F. Limits of Ownership of Property


1. Police Power – the power of the government or agencies to regulate private real estate
ownership to protect the health, safety, morals and well being and general welfare of its citizens.

2. Eminent Domain – the power of the government to take private property for public use upon
payment of just compensation.

3. Power of Taxation – the power of the government to collect taxes on property for the
maintenance of public service, if not collected the government sells the property.

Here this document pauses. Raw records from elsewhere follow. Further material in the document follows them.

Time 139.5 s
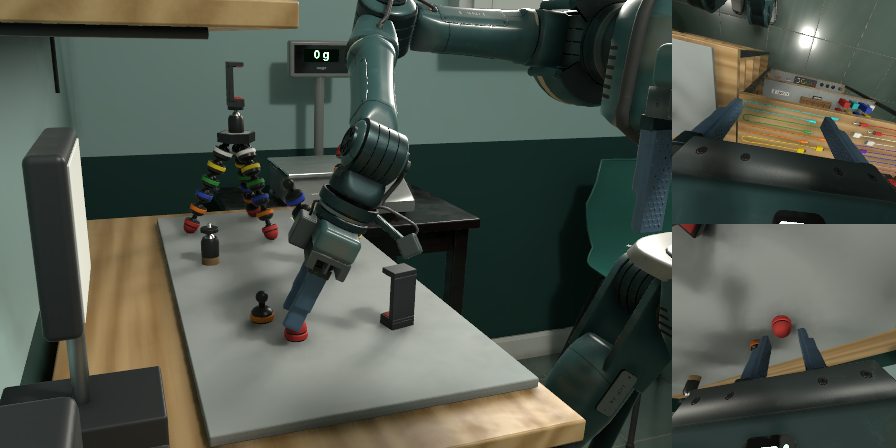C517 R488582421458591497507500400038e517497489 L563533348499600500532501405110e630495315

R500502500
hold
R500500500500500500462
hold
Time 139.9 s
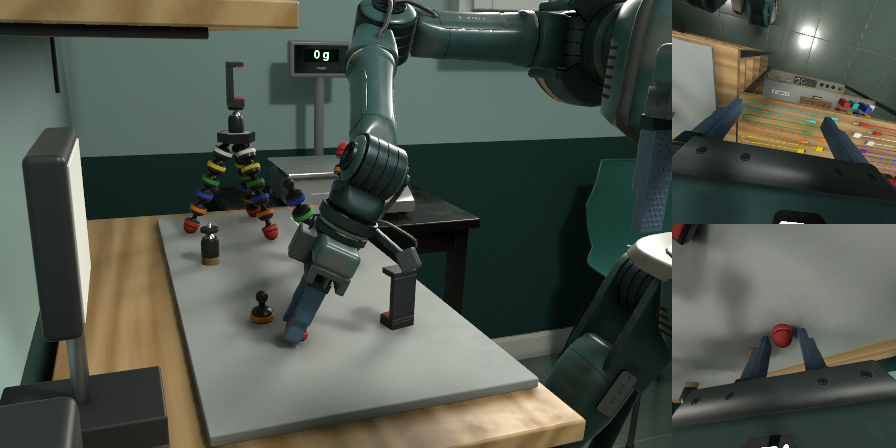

4. Escheat – the reversion of the property to the government when the owner dies without
leaving a will or heirs.

G. Elements or Attributes of Ownership.


1. the right to enjoy – the right to use, the right to enjoy the fruits and the right to consume the
thing by its use.

1. The right to use or “jus utendi”


2. The right to enjoy the fruits or “jus fruendi”
3. The right to consume the thing by its use or “jus abutendi

2. the right to dispose (“jus disponendi”) or the right to alienate, encumber, transform or even the
right to destroy.
3. the right to vindicate (“jus vindicandi”) or the right to action available to the owner to recover
the property against the holder or prossessor.

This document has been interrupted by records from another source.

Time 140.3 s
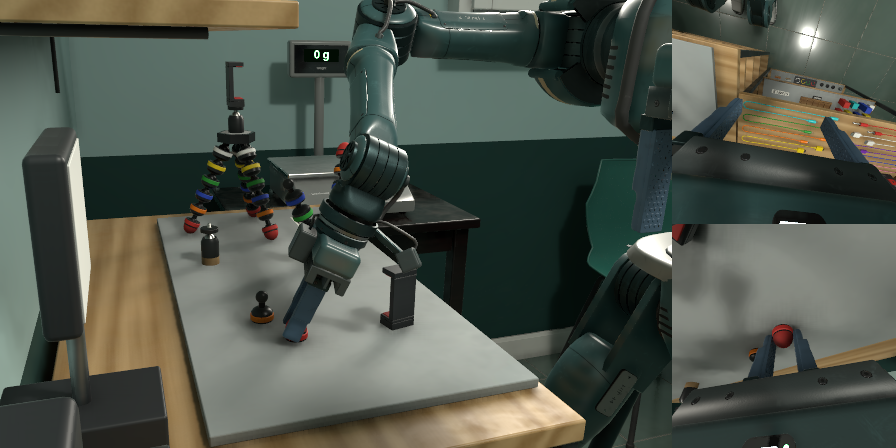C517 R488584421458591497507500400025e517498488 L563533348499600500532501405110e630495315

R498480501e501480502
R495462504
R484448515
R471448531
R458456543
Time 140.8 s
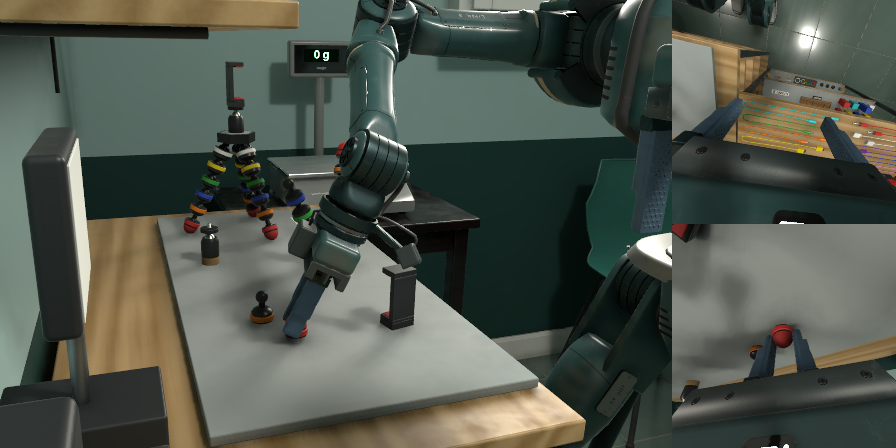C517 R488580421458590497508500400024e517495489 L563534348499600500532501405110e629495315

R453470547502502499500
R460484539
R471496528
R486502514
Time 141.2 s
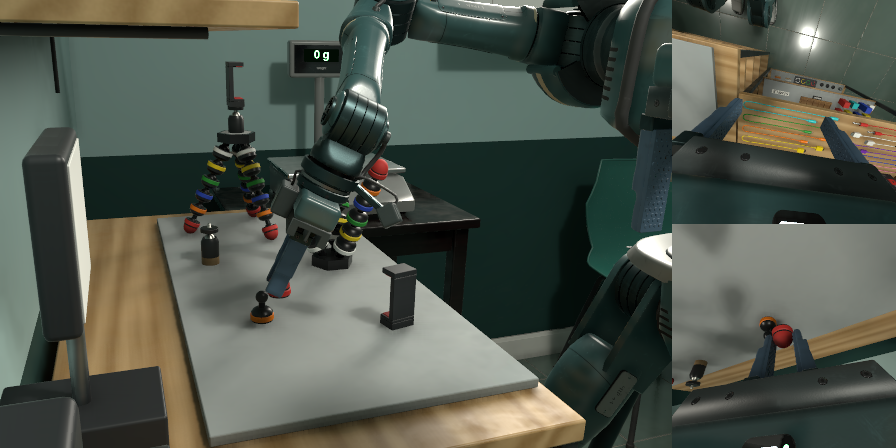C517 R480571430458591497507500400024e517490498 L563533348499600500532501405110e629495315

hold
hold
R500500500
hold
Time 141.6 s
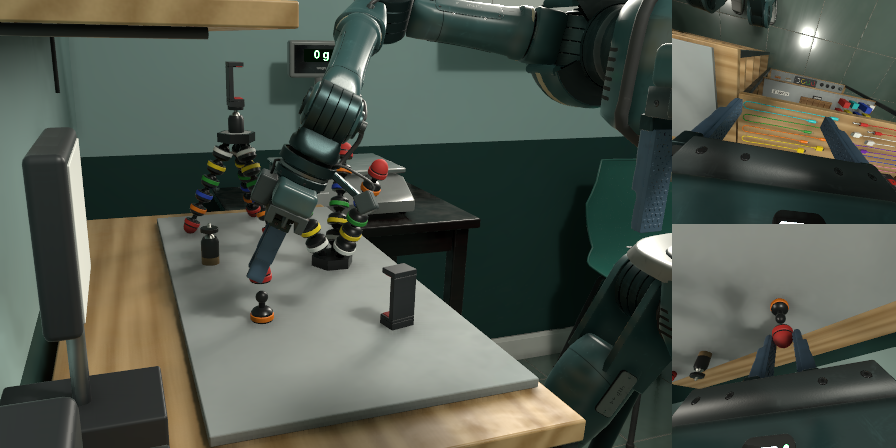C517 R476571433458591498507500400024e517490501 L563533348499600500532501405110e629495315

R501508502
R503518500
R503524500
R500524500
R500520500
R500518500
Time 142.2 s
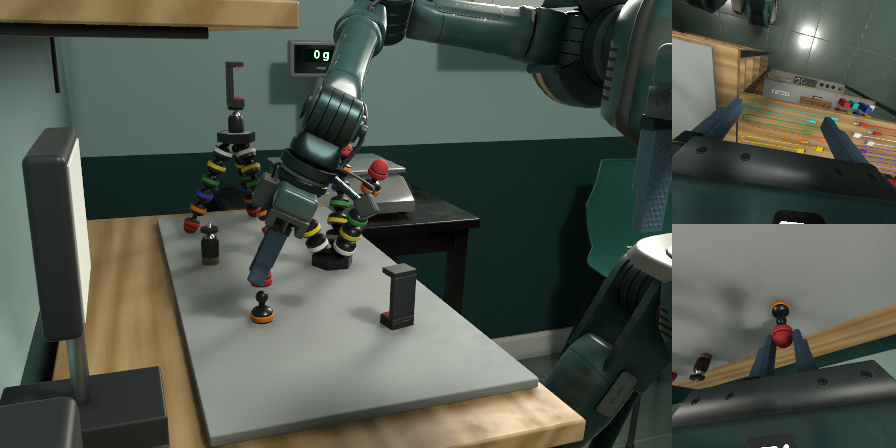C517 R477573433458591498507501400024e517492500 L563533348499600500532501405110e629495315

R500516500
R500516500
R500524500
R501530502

The Steward Concept of property ownership

The Steward Concept is a legal doctrine which holds that property ownership
presupposes concomitant obligations to the state and the community and that property is
supposed to be held by the individual only as trustee for people in general; and that as mere
steward, the property owner must exercise his rights to the property not just for his own
exclusive and selfish benefit or interest but for the good and general welfare of the nation as a
whole.

H. Limitations on right of property ownership

CONSTITUTIONAL - such as police power, eminent domain or expropriation of private


property for public use, taxation and escheat when revision of private property to state ownership
in case of death of property owner without an heir;
1. Police Power – is the power of the government of any of its instrumentalities or agencies
to regulate private real estate ownership to protect the health, safety, morals and well
being and general welfare of its citizens.
2. Eminent Domain – power of the government to take private property for public use upon
payment of just compensation.
3. Power of Taxation – government exacts taxes on property for the general support of the
state and for the maintenance of public service, if not collected the government sells the
property.
4. Escheat – reversion of the property to the government when the owner dies without
leaving a will or heirs.

LEGAL - zoning ordinances, regulations on subdivision projects, building code, and other
special laws and regulations; and
CONSENSUAL/VOLUNTARY - easements and servitudes, usufructs, lease agreements,
restrictions in subdivision and condominium deeds or restriction.